The WSJ has identified and mapped out a network of brokers and advertising exchanges whose data flows from apps to Defense Department, intelligence agencies, and the FBI. The WSJ has compiled this information into several illustrative animated graphs that bring the whole scheme to life.
 
Here’s how it works: As soon as you open an ad-supported app on your phone, data from your device is recorded and transmitted to buyers. The moment before an app serves you an ad, all advertisers in the bidding process are given access to information about your device. The first information up for bids is your location, IP address, device, and browser type. Ad services also record information about your interests and develop intricate assumptions about you.
 
Many data brokers regularly sell Americans’ information to the government, where it may be used for cybersecurity, counterterrorism, counterintelligence, and public safety – or whatever a federal agency deems as such.
 
Polls show that Americans are increasingly concerned about their digital privacy but are also fatalistic and unaware about their privacy options as consumers.
 
According to a recent poll by Pew published last month, 81 percent of U.S. adults are concerned about how companies use the data they collect. Seventy-one percent are concerned about how the government uses their data, up from 64 percent in 2019. There is also an increasing feeling of helplessness: 73 percent of adults say they have little to no control over what companies do with their data, while 79 percent feel the same towards the government. The number of concerned Americans rises to 89 percent when the issue of children’s online privacy is polled.
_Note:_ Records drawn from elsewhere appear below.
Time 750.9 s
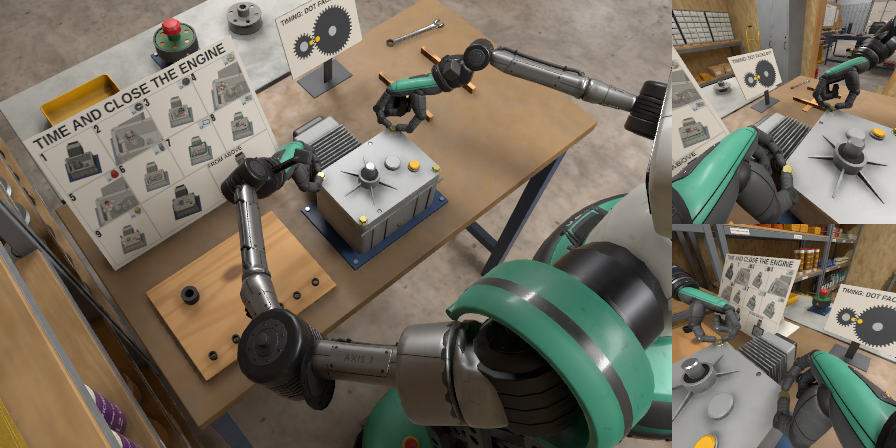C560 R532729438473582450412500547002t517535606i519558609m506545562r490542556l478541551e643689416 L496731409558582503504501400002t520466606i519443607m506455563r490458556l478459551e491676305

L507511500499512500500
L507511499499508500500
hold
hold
Crucially, 72 percent of Americans believe there should be more regulation governing the use of digital data.
 
Despite high levels of concern, nearly 60 percent of Americans do not read the privacy policies of apps and social media services they use. Most Americans do not have the time or legal expertise to carefully study every privacy policy they encounter. Given that one must accept these terms or not be online, it is simply impractical to expect Americans do so. Yet government agencies assert that it is acceptable to collect and review Americans’ most personal data without a warrant because we have knowingly signed away our rights.
 
There is good news. In the struggle for government surveillance reform currently taking place on Capitol Hill – and the introduction of the Protect Liberty and End Warrantless Surveillance Act – Americans are getting a better understanding of the costs of being treated as digital chattel by data brokers and government.